(1) Modern classification algorithms like SVMs need some pretty hardcore math routines (SVMs require Quadratic Programming, which isn't trivial to implement correctly). Do you intend to implement these yourself? If so, that alone might be useful as a separate library, with the ML library built on top of it.
(2) I've been thinking about a JS distributed computing library for a long time -- sort of like Folding@Home, but instead of having to download a program, you just visit a website and let JS do the crunching (Ajax will pull and push data chunks). With modern JS engines, this has become more of a reality. So to bring it back to your question -- why not try to abstract as much of the math+algorithms from as many distributed computing projects as possible, and then build a generic JS library for doing distributed computation. You could have each distributed computing project as a benchmark -- i.e., start by implementing SETI@Home using your library, then move on to Folding@Home.
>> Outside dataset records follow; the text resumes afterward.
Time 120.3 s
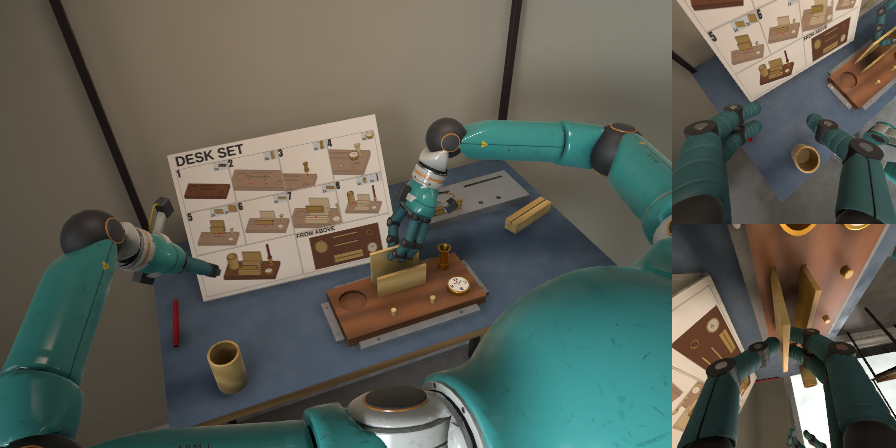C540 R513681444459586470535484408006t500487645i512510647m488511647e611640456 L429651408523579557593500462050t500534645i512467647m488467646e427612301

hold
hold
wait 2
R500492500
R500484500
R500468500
I guarantee you won't be bored... ;)
Good luck, and I'm really glad people are pushing the capabilities of JS these days.
On a lighter note, can you imagine the derisive laughter if you had suggested this 10 years ago? :)
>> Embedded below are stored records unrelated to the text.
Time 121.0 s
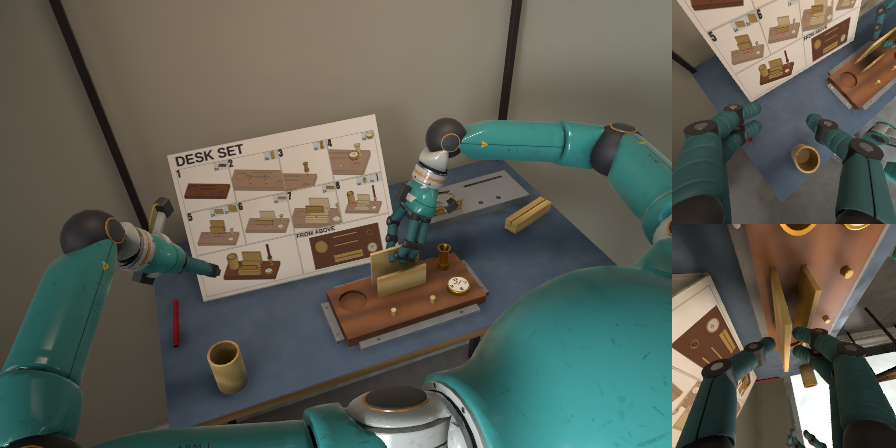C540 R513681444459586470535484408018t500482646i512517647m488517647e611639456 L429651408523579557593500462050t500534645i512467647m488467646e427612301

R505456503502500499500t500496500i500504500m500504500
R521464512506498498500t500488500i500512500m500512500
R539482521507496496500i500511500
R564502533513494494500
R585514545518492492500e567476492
I also point you out to some interesting resources about concepts that you could easily implement in your library.
Like the NGD ( Normalized google distance ), just an idea, to make smarter tag clouds ? http://www.complearn.org/
If you are planning to release this as a product, i doubt that it could gain traction, although the whole node.js thing makes me wonder whether everything is moving to the client, even heavy computational tasks as ML or AI problems. If it is a project just for the sake of it or for fun, then it would be cool to see your implementation.